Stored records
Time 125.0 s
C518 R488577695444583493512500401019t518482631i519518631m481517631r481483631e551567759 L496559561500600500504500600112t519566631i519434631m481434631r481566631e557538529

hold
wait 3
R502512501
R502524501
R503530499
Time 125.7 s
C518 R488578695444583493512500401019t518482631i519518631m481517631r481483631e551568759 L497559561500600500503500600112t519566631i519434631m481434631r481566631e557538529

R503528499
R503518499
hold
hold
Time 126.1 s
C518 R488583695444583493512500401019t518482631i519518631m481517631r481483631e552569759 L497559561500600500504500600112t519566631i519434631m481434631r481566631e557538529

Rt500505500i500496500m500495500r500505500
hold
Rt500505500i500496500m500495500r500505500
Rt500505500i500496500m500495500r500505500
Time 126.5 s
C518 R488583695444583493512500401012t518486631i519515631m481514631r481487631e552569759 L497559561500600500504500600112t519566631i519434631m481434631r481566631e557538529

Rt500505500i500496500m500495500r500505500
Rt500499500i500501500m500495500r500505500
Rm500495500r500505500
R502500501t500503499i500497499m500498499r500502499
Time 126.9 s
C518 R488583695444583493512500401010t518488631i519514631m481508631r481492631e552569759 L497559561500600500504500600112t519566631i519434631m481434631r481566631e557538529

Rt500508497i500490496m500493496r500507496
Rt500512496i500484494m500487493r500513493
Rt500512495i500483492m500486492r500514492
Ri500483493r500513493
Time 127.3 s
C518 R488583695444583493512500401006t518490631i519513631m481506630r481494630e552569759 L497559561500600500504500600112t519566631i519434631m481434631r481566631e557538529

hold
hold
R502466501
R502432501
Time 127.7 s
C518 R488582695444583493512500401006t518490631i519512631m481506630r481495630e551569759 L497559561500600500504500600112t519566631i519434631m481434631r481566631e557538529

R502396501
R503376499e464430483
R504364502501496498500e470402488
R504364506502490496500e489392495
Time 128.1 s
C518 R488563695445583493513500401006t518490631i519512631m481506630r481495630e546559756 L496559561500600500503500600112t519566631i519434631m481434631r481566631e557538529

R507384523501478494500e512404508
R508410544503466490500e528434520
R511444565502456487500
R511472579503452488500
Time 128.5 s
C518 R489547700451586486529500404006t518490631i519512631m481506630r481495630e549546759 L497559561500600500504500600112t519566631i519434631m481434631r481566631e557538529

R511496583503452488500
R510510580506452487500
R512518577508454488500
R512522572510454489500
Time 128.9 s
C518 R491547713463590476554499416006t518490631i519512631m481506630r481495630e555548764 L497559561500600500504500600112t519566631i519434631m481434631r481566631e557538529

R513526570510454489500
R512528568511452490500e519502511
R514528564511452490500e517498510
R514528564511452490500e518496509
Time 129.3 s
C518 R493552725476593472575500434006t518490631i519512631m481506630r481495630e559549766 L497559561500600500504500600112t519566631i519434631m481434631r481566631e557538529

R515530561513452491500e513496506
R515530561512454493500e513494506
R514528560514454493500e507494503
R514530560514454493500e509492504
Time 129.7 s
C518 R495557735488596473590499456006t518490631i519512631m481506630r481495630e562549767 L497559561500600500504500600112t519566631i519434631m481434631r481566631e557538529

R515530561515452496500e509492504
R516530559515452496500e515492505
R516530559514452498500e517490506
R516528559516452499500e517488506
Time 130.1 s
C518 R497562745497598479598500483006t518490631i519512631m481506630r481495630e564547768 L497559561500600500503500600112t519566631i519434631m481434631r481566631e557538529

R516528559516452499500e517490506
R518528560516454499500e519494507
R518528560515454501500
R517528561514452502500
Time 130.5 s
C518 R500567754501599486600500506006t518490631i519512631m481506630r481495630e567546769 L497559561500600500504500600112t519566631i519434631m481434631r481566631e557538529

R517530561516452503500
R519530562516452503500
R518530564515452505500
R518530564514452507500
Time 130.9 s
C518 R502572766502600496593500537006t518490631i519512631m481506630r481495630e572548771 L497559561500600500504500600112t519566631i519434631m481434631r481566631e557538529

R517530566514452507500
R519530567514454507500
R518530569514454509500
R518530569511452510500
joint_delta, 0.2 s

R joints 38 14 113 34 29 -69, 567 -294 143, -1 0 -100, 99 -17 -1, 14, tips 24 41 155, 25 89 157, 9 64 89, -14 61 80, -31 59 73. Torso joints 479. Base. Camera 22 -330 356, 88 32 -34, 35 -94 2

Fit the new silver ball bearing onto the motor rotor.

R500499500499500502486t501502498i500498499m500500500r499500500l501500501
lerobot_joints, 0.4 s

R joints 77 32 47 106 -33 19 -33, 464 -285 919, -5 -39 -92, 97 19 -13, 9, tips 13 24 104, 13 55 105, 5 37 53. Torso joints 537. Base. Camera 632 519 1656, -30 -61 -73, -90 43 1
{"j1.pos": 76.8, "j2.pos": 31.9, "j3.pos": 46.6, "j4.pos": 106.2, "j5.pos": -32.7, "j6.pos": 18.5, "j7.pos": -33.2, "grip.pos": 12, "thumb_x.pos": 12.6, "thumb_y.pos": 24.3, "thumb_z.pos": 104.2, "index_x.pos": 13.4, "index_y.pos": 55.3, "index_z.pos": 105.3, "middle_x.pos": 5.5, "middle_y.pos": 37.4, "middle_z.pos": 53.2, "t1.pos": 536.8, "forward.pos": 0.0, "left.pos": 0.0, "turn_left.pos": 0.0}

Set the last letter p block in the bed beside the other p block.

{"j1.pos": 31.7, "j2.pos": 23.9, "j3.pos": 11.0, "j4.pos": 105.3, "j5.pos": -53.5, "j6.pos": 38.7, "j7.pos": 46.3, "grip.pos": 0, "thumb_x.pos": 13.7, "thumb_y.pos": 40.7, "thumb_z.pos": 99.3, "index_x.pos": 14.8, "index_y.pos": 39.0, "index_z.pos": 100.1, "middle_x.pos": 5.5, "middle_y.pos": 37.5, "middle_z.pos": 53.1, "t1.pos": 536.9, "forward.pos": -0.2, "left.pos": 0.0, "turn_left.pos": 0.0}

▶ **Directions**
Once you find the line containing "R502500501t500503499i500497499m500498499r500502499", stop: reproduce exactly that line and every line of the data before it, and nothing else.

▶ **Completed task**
Time 125.0 s
C518 R488577695444583493512500401019t518482631i519518631m481517631r481483631e551567759 L496559561500600500504500600112t519566631i519434631m481434631r481566631e557538529

hold
wait 3
R502512501
R502524501
R503530499
Time 125.7 s
C518 R488578695444583493512500401019t518482631i519518631m481517631r481483631e551568759 L497559561500600500503500600112t519566631i519434631m481434631r481566631e557538529

R503528499
R503518499
hold
hold
Time 126.1 s
C518 R488583695444583493512500401019t518482631i519518631m481517631r481483631e552569759 L497559561500600500504500600112t519566631i519434631m481434631r481566631e557538529

Rt500505500i500496500m500495500r500505500
hold
Rt500505500i500496500m500495500r500505500
Rt500505500i500496500m500495500r500505500
Time 126.5 s
C518 R488583695444583493512500401012t518486631i519515631m481514631r481487631e552569759 L497559561500600500504500600112t519566631i519434631m481434631r481566631e557538529

Rt500505500i500496500m500495500r500505500
Rt500499500i500501500m500495500r500505500
Rm500495500r500505500
R502500501t500503499i500497499m500498499r500502499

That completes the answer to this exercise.